This is our Interactive Learner. It was made as an assignment for the Artificial Intelligence course.
Compile all files, and run src/testing/EmailTester.java.
Compile all files, and run src/testing/BlogTester.java.
The list of stopwords as found in db/common-english-words.txt was found at http://www.textfixer.com/resources/common-english-words.txt
You can find our Multinomial Naive Bayes Classifier under src/classifier/MultinomialNaiveBayesClassifier.java.
Read the commentary in src/fileparser/FileUtils.java.
Just put the files in the correct directory. For example, if you want to add some female blogs as test set, move it to db/blogs/F/test. The new file will be used the next time you run the tester. For the e-mails, it wasn't given which ones to use as training, and which one as test sets, so by default, the first 10% are used as training set, and the others as test set, instead of using folders.
Of course! If for example you have some jokes, which can be classified as either good or bad, just put each classification in a different folder. Then, create a Java class in the src/testing package, for example called JokeTester.java. You can base your implementation on the existing classes in that package.
It can run on nearly any computer, but for optimal results, please keep the following in mind:
Java: Java 8, refer to https://www.java.com/sysreq for the minimal requirements for Java 8
RAM: 512 MB
Free Disk Space: 20 MB
There is no installation required. To run the classifier, see "How do I run the classifier?".
Go to the build folder, and execute ApplierTUI.jar to open our TUI, ApplierGUI.jar to open our GUI, and BlogTester.jar to test the blogs and print the results
For emails: Ham: db/emails/ham/ Spam: db/emails/spam The classifier will automatically use the first 10% as trainingset, and the other 90% as testset. For blogs: Trainingset female: db/blogs/F/train Testset female: db/blogs/F/test Trainingset male: db/blogs/M/train Testset male: db/blogs/M/test Please note that the GUI and TUI use the blogs by default.
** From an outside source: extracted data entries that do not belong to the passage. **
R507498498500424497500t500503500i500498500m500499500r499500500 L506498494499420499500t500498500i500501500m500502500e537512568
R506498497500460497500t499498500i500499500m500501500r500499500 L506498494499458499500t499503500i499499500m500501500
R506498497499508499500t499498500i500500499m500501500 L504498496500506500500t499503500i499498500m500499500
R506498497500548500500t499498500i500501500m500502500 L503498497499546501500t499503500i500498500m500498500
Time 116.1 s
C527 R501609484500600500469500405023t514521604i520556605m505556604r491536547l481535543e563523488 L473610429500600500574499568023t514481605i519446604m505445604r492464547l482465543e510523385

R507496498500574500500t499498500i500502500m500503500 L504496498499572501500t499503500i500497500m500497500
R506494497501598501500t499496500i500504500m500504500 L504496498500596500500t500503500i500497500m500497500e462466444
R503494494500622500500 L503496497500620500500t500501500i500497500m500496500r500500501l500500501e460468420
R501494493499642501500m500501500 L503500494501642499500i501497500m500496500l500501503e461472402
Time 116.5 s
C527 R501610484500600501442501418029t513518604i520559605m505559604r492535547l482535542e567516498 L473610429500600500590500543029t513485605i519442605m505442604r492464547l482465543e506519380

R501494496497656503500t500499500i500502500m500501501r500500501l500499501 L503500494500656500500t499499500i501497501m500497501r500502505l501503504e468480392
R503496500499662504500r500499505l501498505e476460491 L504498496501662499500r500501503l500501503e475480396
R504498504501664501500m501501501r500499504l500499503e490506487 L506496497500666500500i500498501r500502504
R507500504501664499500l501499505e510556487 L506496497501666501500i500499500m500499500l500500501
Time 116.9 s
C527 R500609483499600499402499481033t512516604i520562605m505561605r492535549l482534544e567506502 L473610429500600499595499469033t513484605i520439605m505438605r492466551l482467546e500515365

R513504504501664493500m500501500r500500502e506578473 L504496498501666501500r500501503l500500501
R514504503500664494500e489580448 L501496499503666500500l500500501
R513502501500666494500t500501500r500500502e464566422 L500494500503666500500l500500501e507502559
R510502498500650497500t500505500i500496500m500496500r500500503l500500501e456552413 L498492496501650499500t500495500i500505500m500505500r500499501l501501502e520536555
- Create a folder in db named jokes.
- Inside that folder, create a folder for each class, for example db/jokes/good and db/jokes/bad.
- Inside of each of those folders, create two folders named train and test.
- Put the documents you have in the appropriate folders.
- Backup the applier.obj in the root folder if there's any. Then delete it. This file is used to save classifications inbetween sessions.
- Open your favorite IDE. You will need to edit the source code for this to work.
- Make a copy of src/testing/BlogTester.java in that same folder and name it JokeTester.java.
- Open this file and change "public class BlogTester" to "public class JokeTester". Edit the lines that start with "tester." such that they point to the folders that you added. In case you added more than two classes, you will need to add some more "tester." lines.
- Optional: Edit the line "Tester tester = new Tester(new MultinomialNaiveBayesClassifier());". To use a Binomial classifier, change "Multinomial" to "Binomial". To use different options for feature selection than the default, optimized values, add 3 arguments between the brackets after "MultinomialNaiveBayesClassifier". The first argument is whether stop words should be filtered, the second to remove words that occur very frequently or almost never at all, and the third is to apply chi-square. In case all three need to be turned off, this would become: "Tester tester = new Tester(new MultinomialNaiveBayesClassifier(false, false, false));". In case we want to enable chi-square, but none of the others, we would make it: "Tester tester = new Tester(new MultinomialNaiveBayesClassifier(false, false, true));"
- Now, compile and execute JokeTester.java and wait a bit for the documents to be processed. Afterwards you should be able to see how many documents were correctly classified, and how many incorrectly.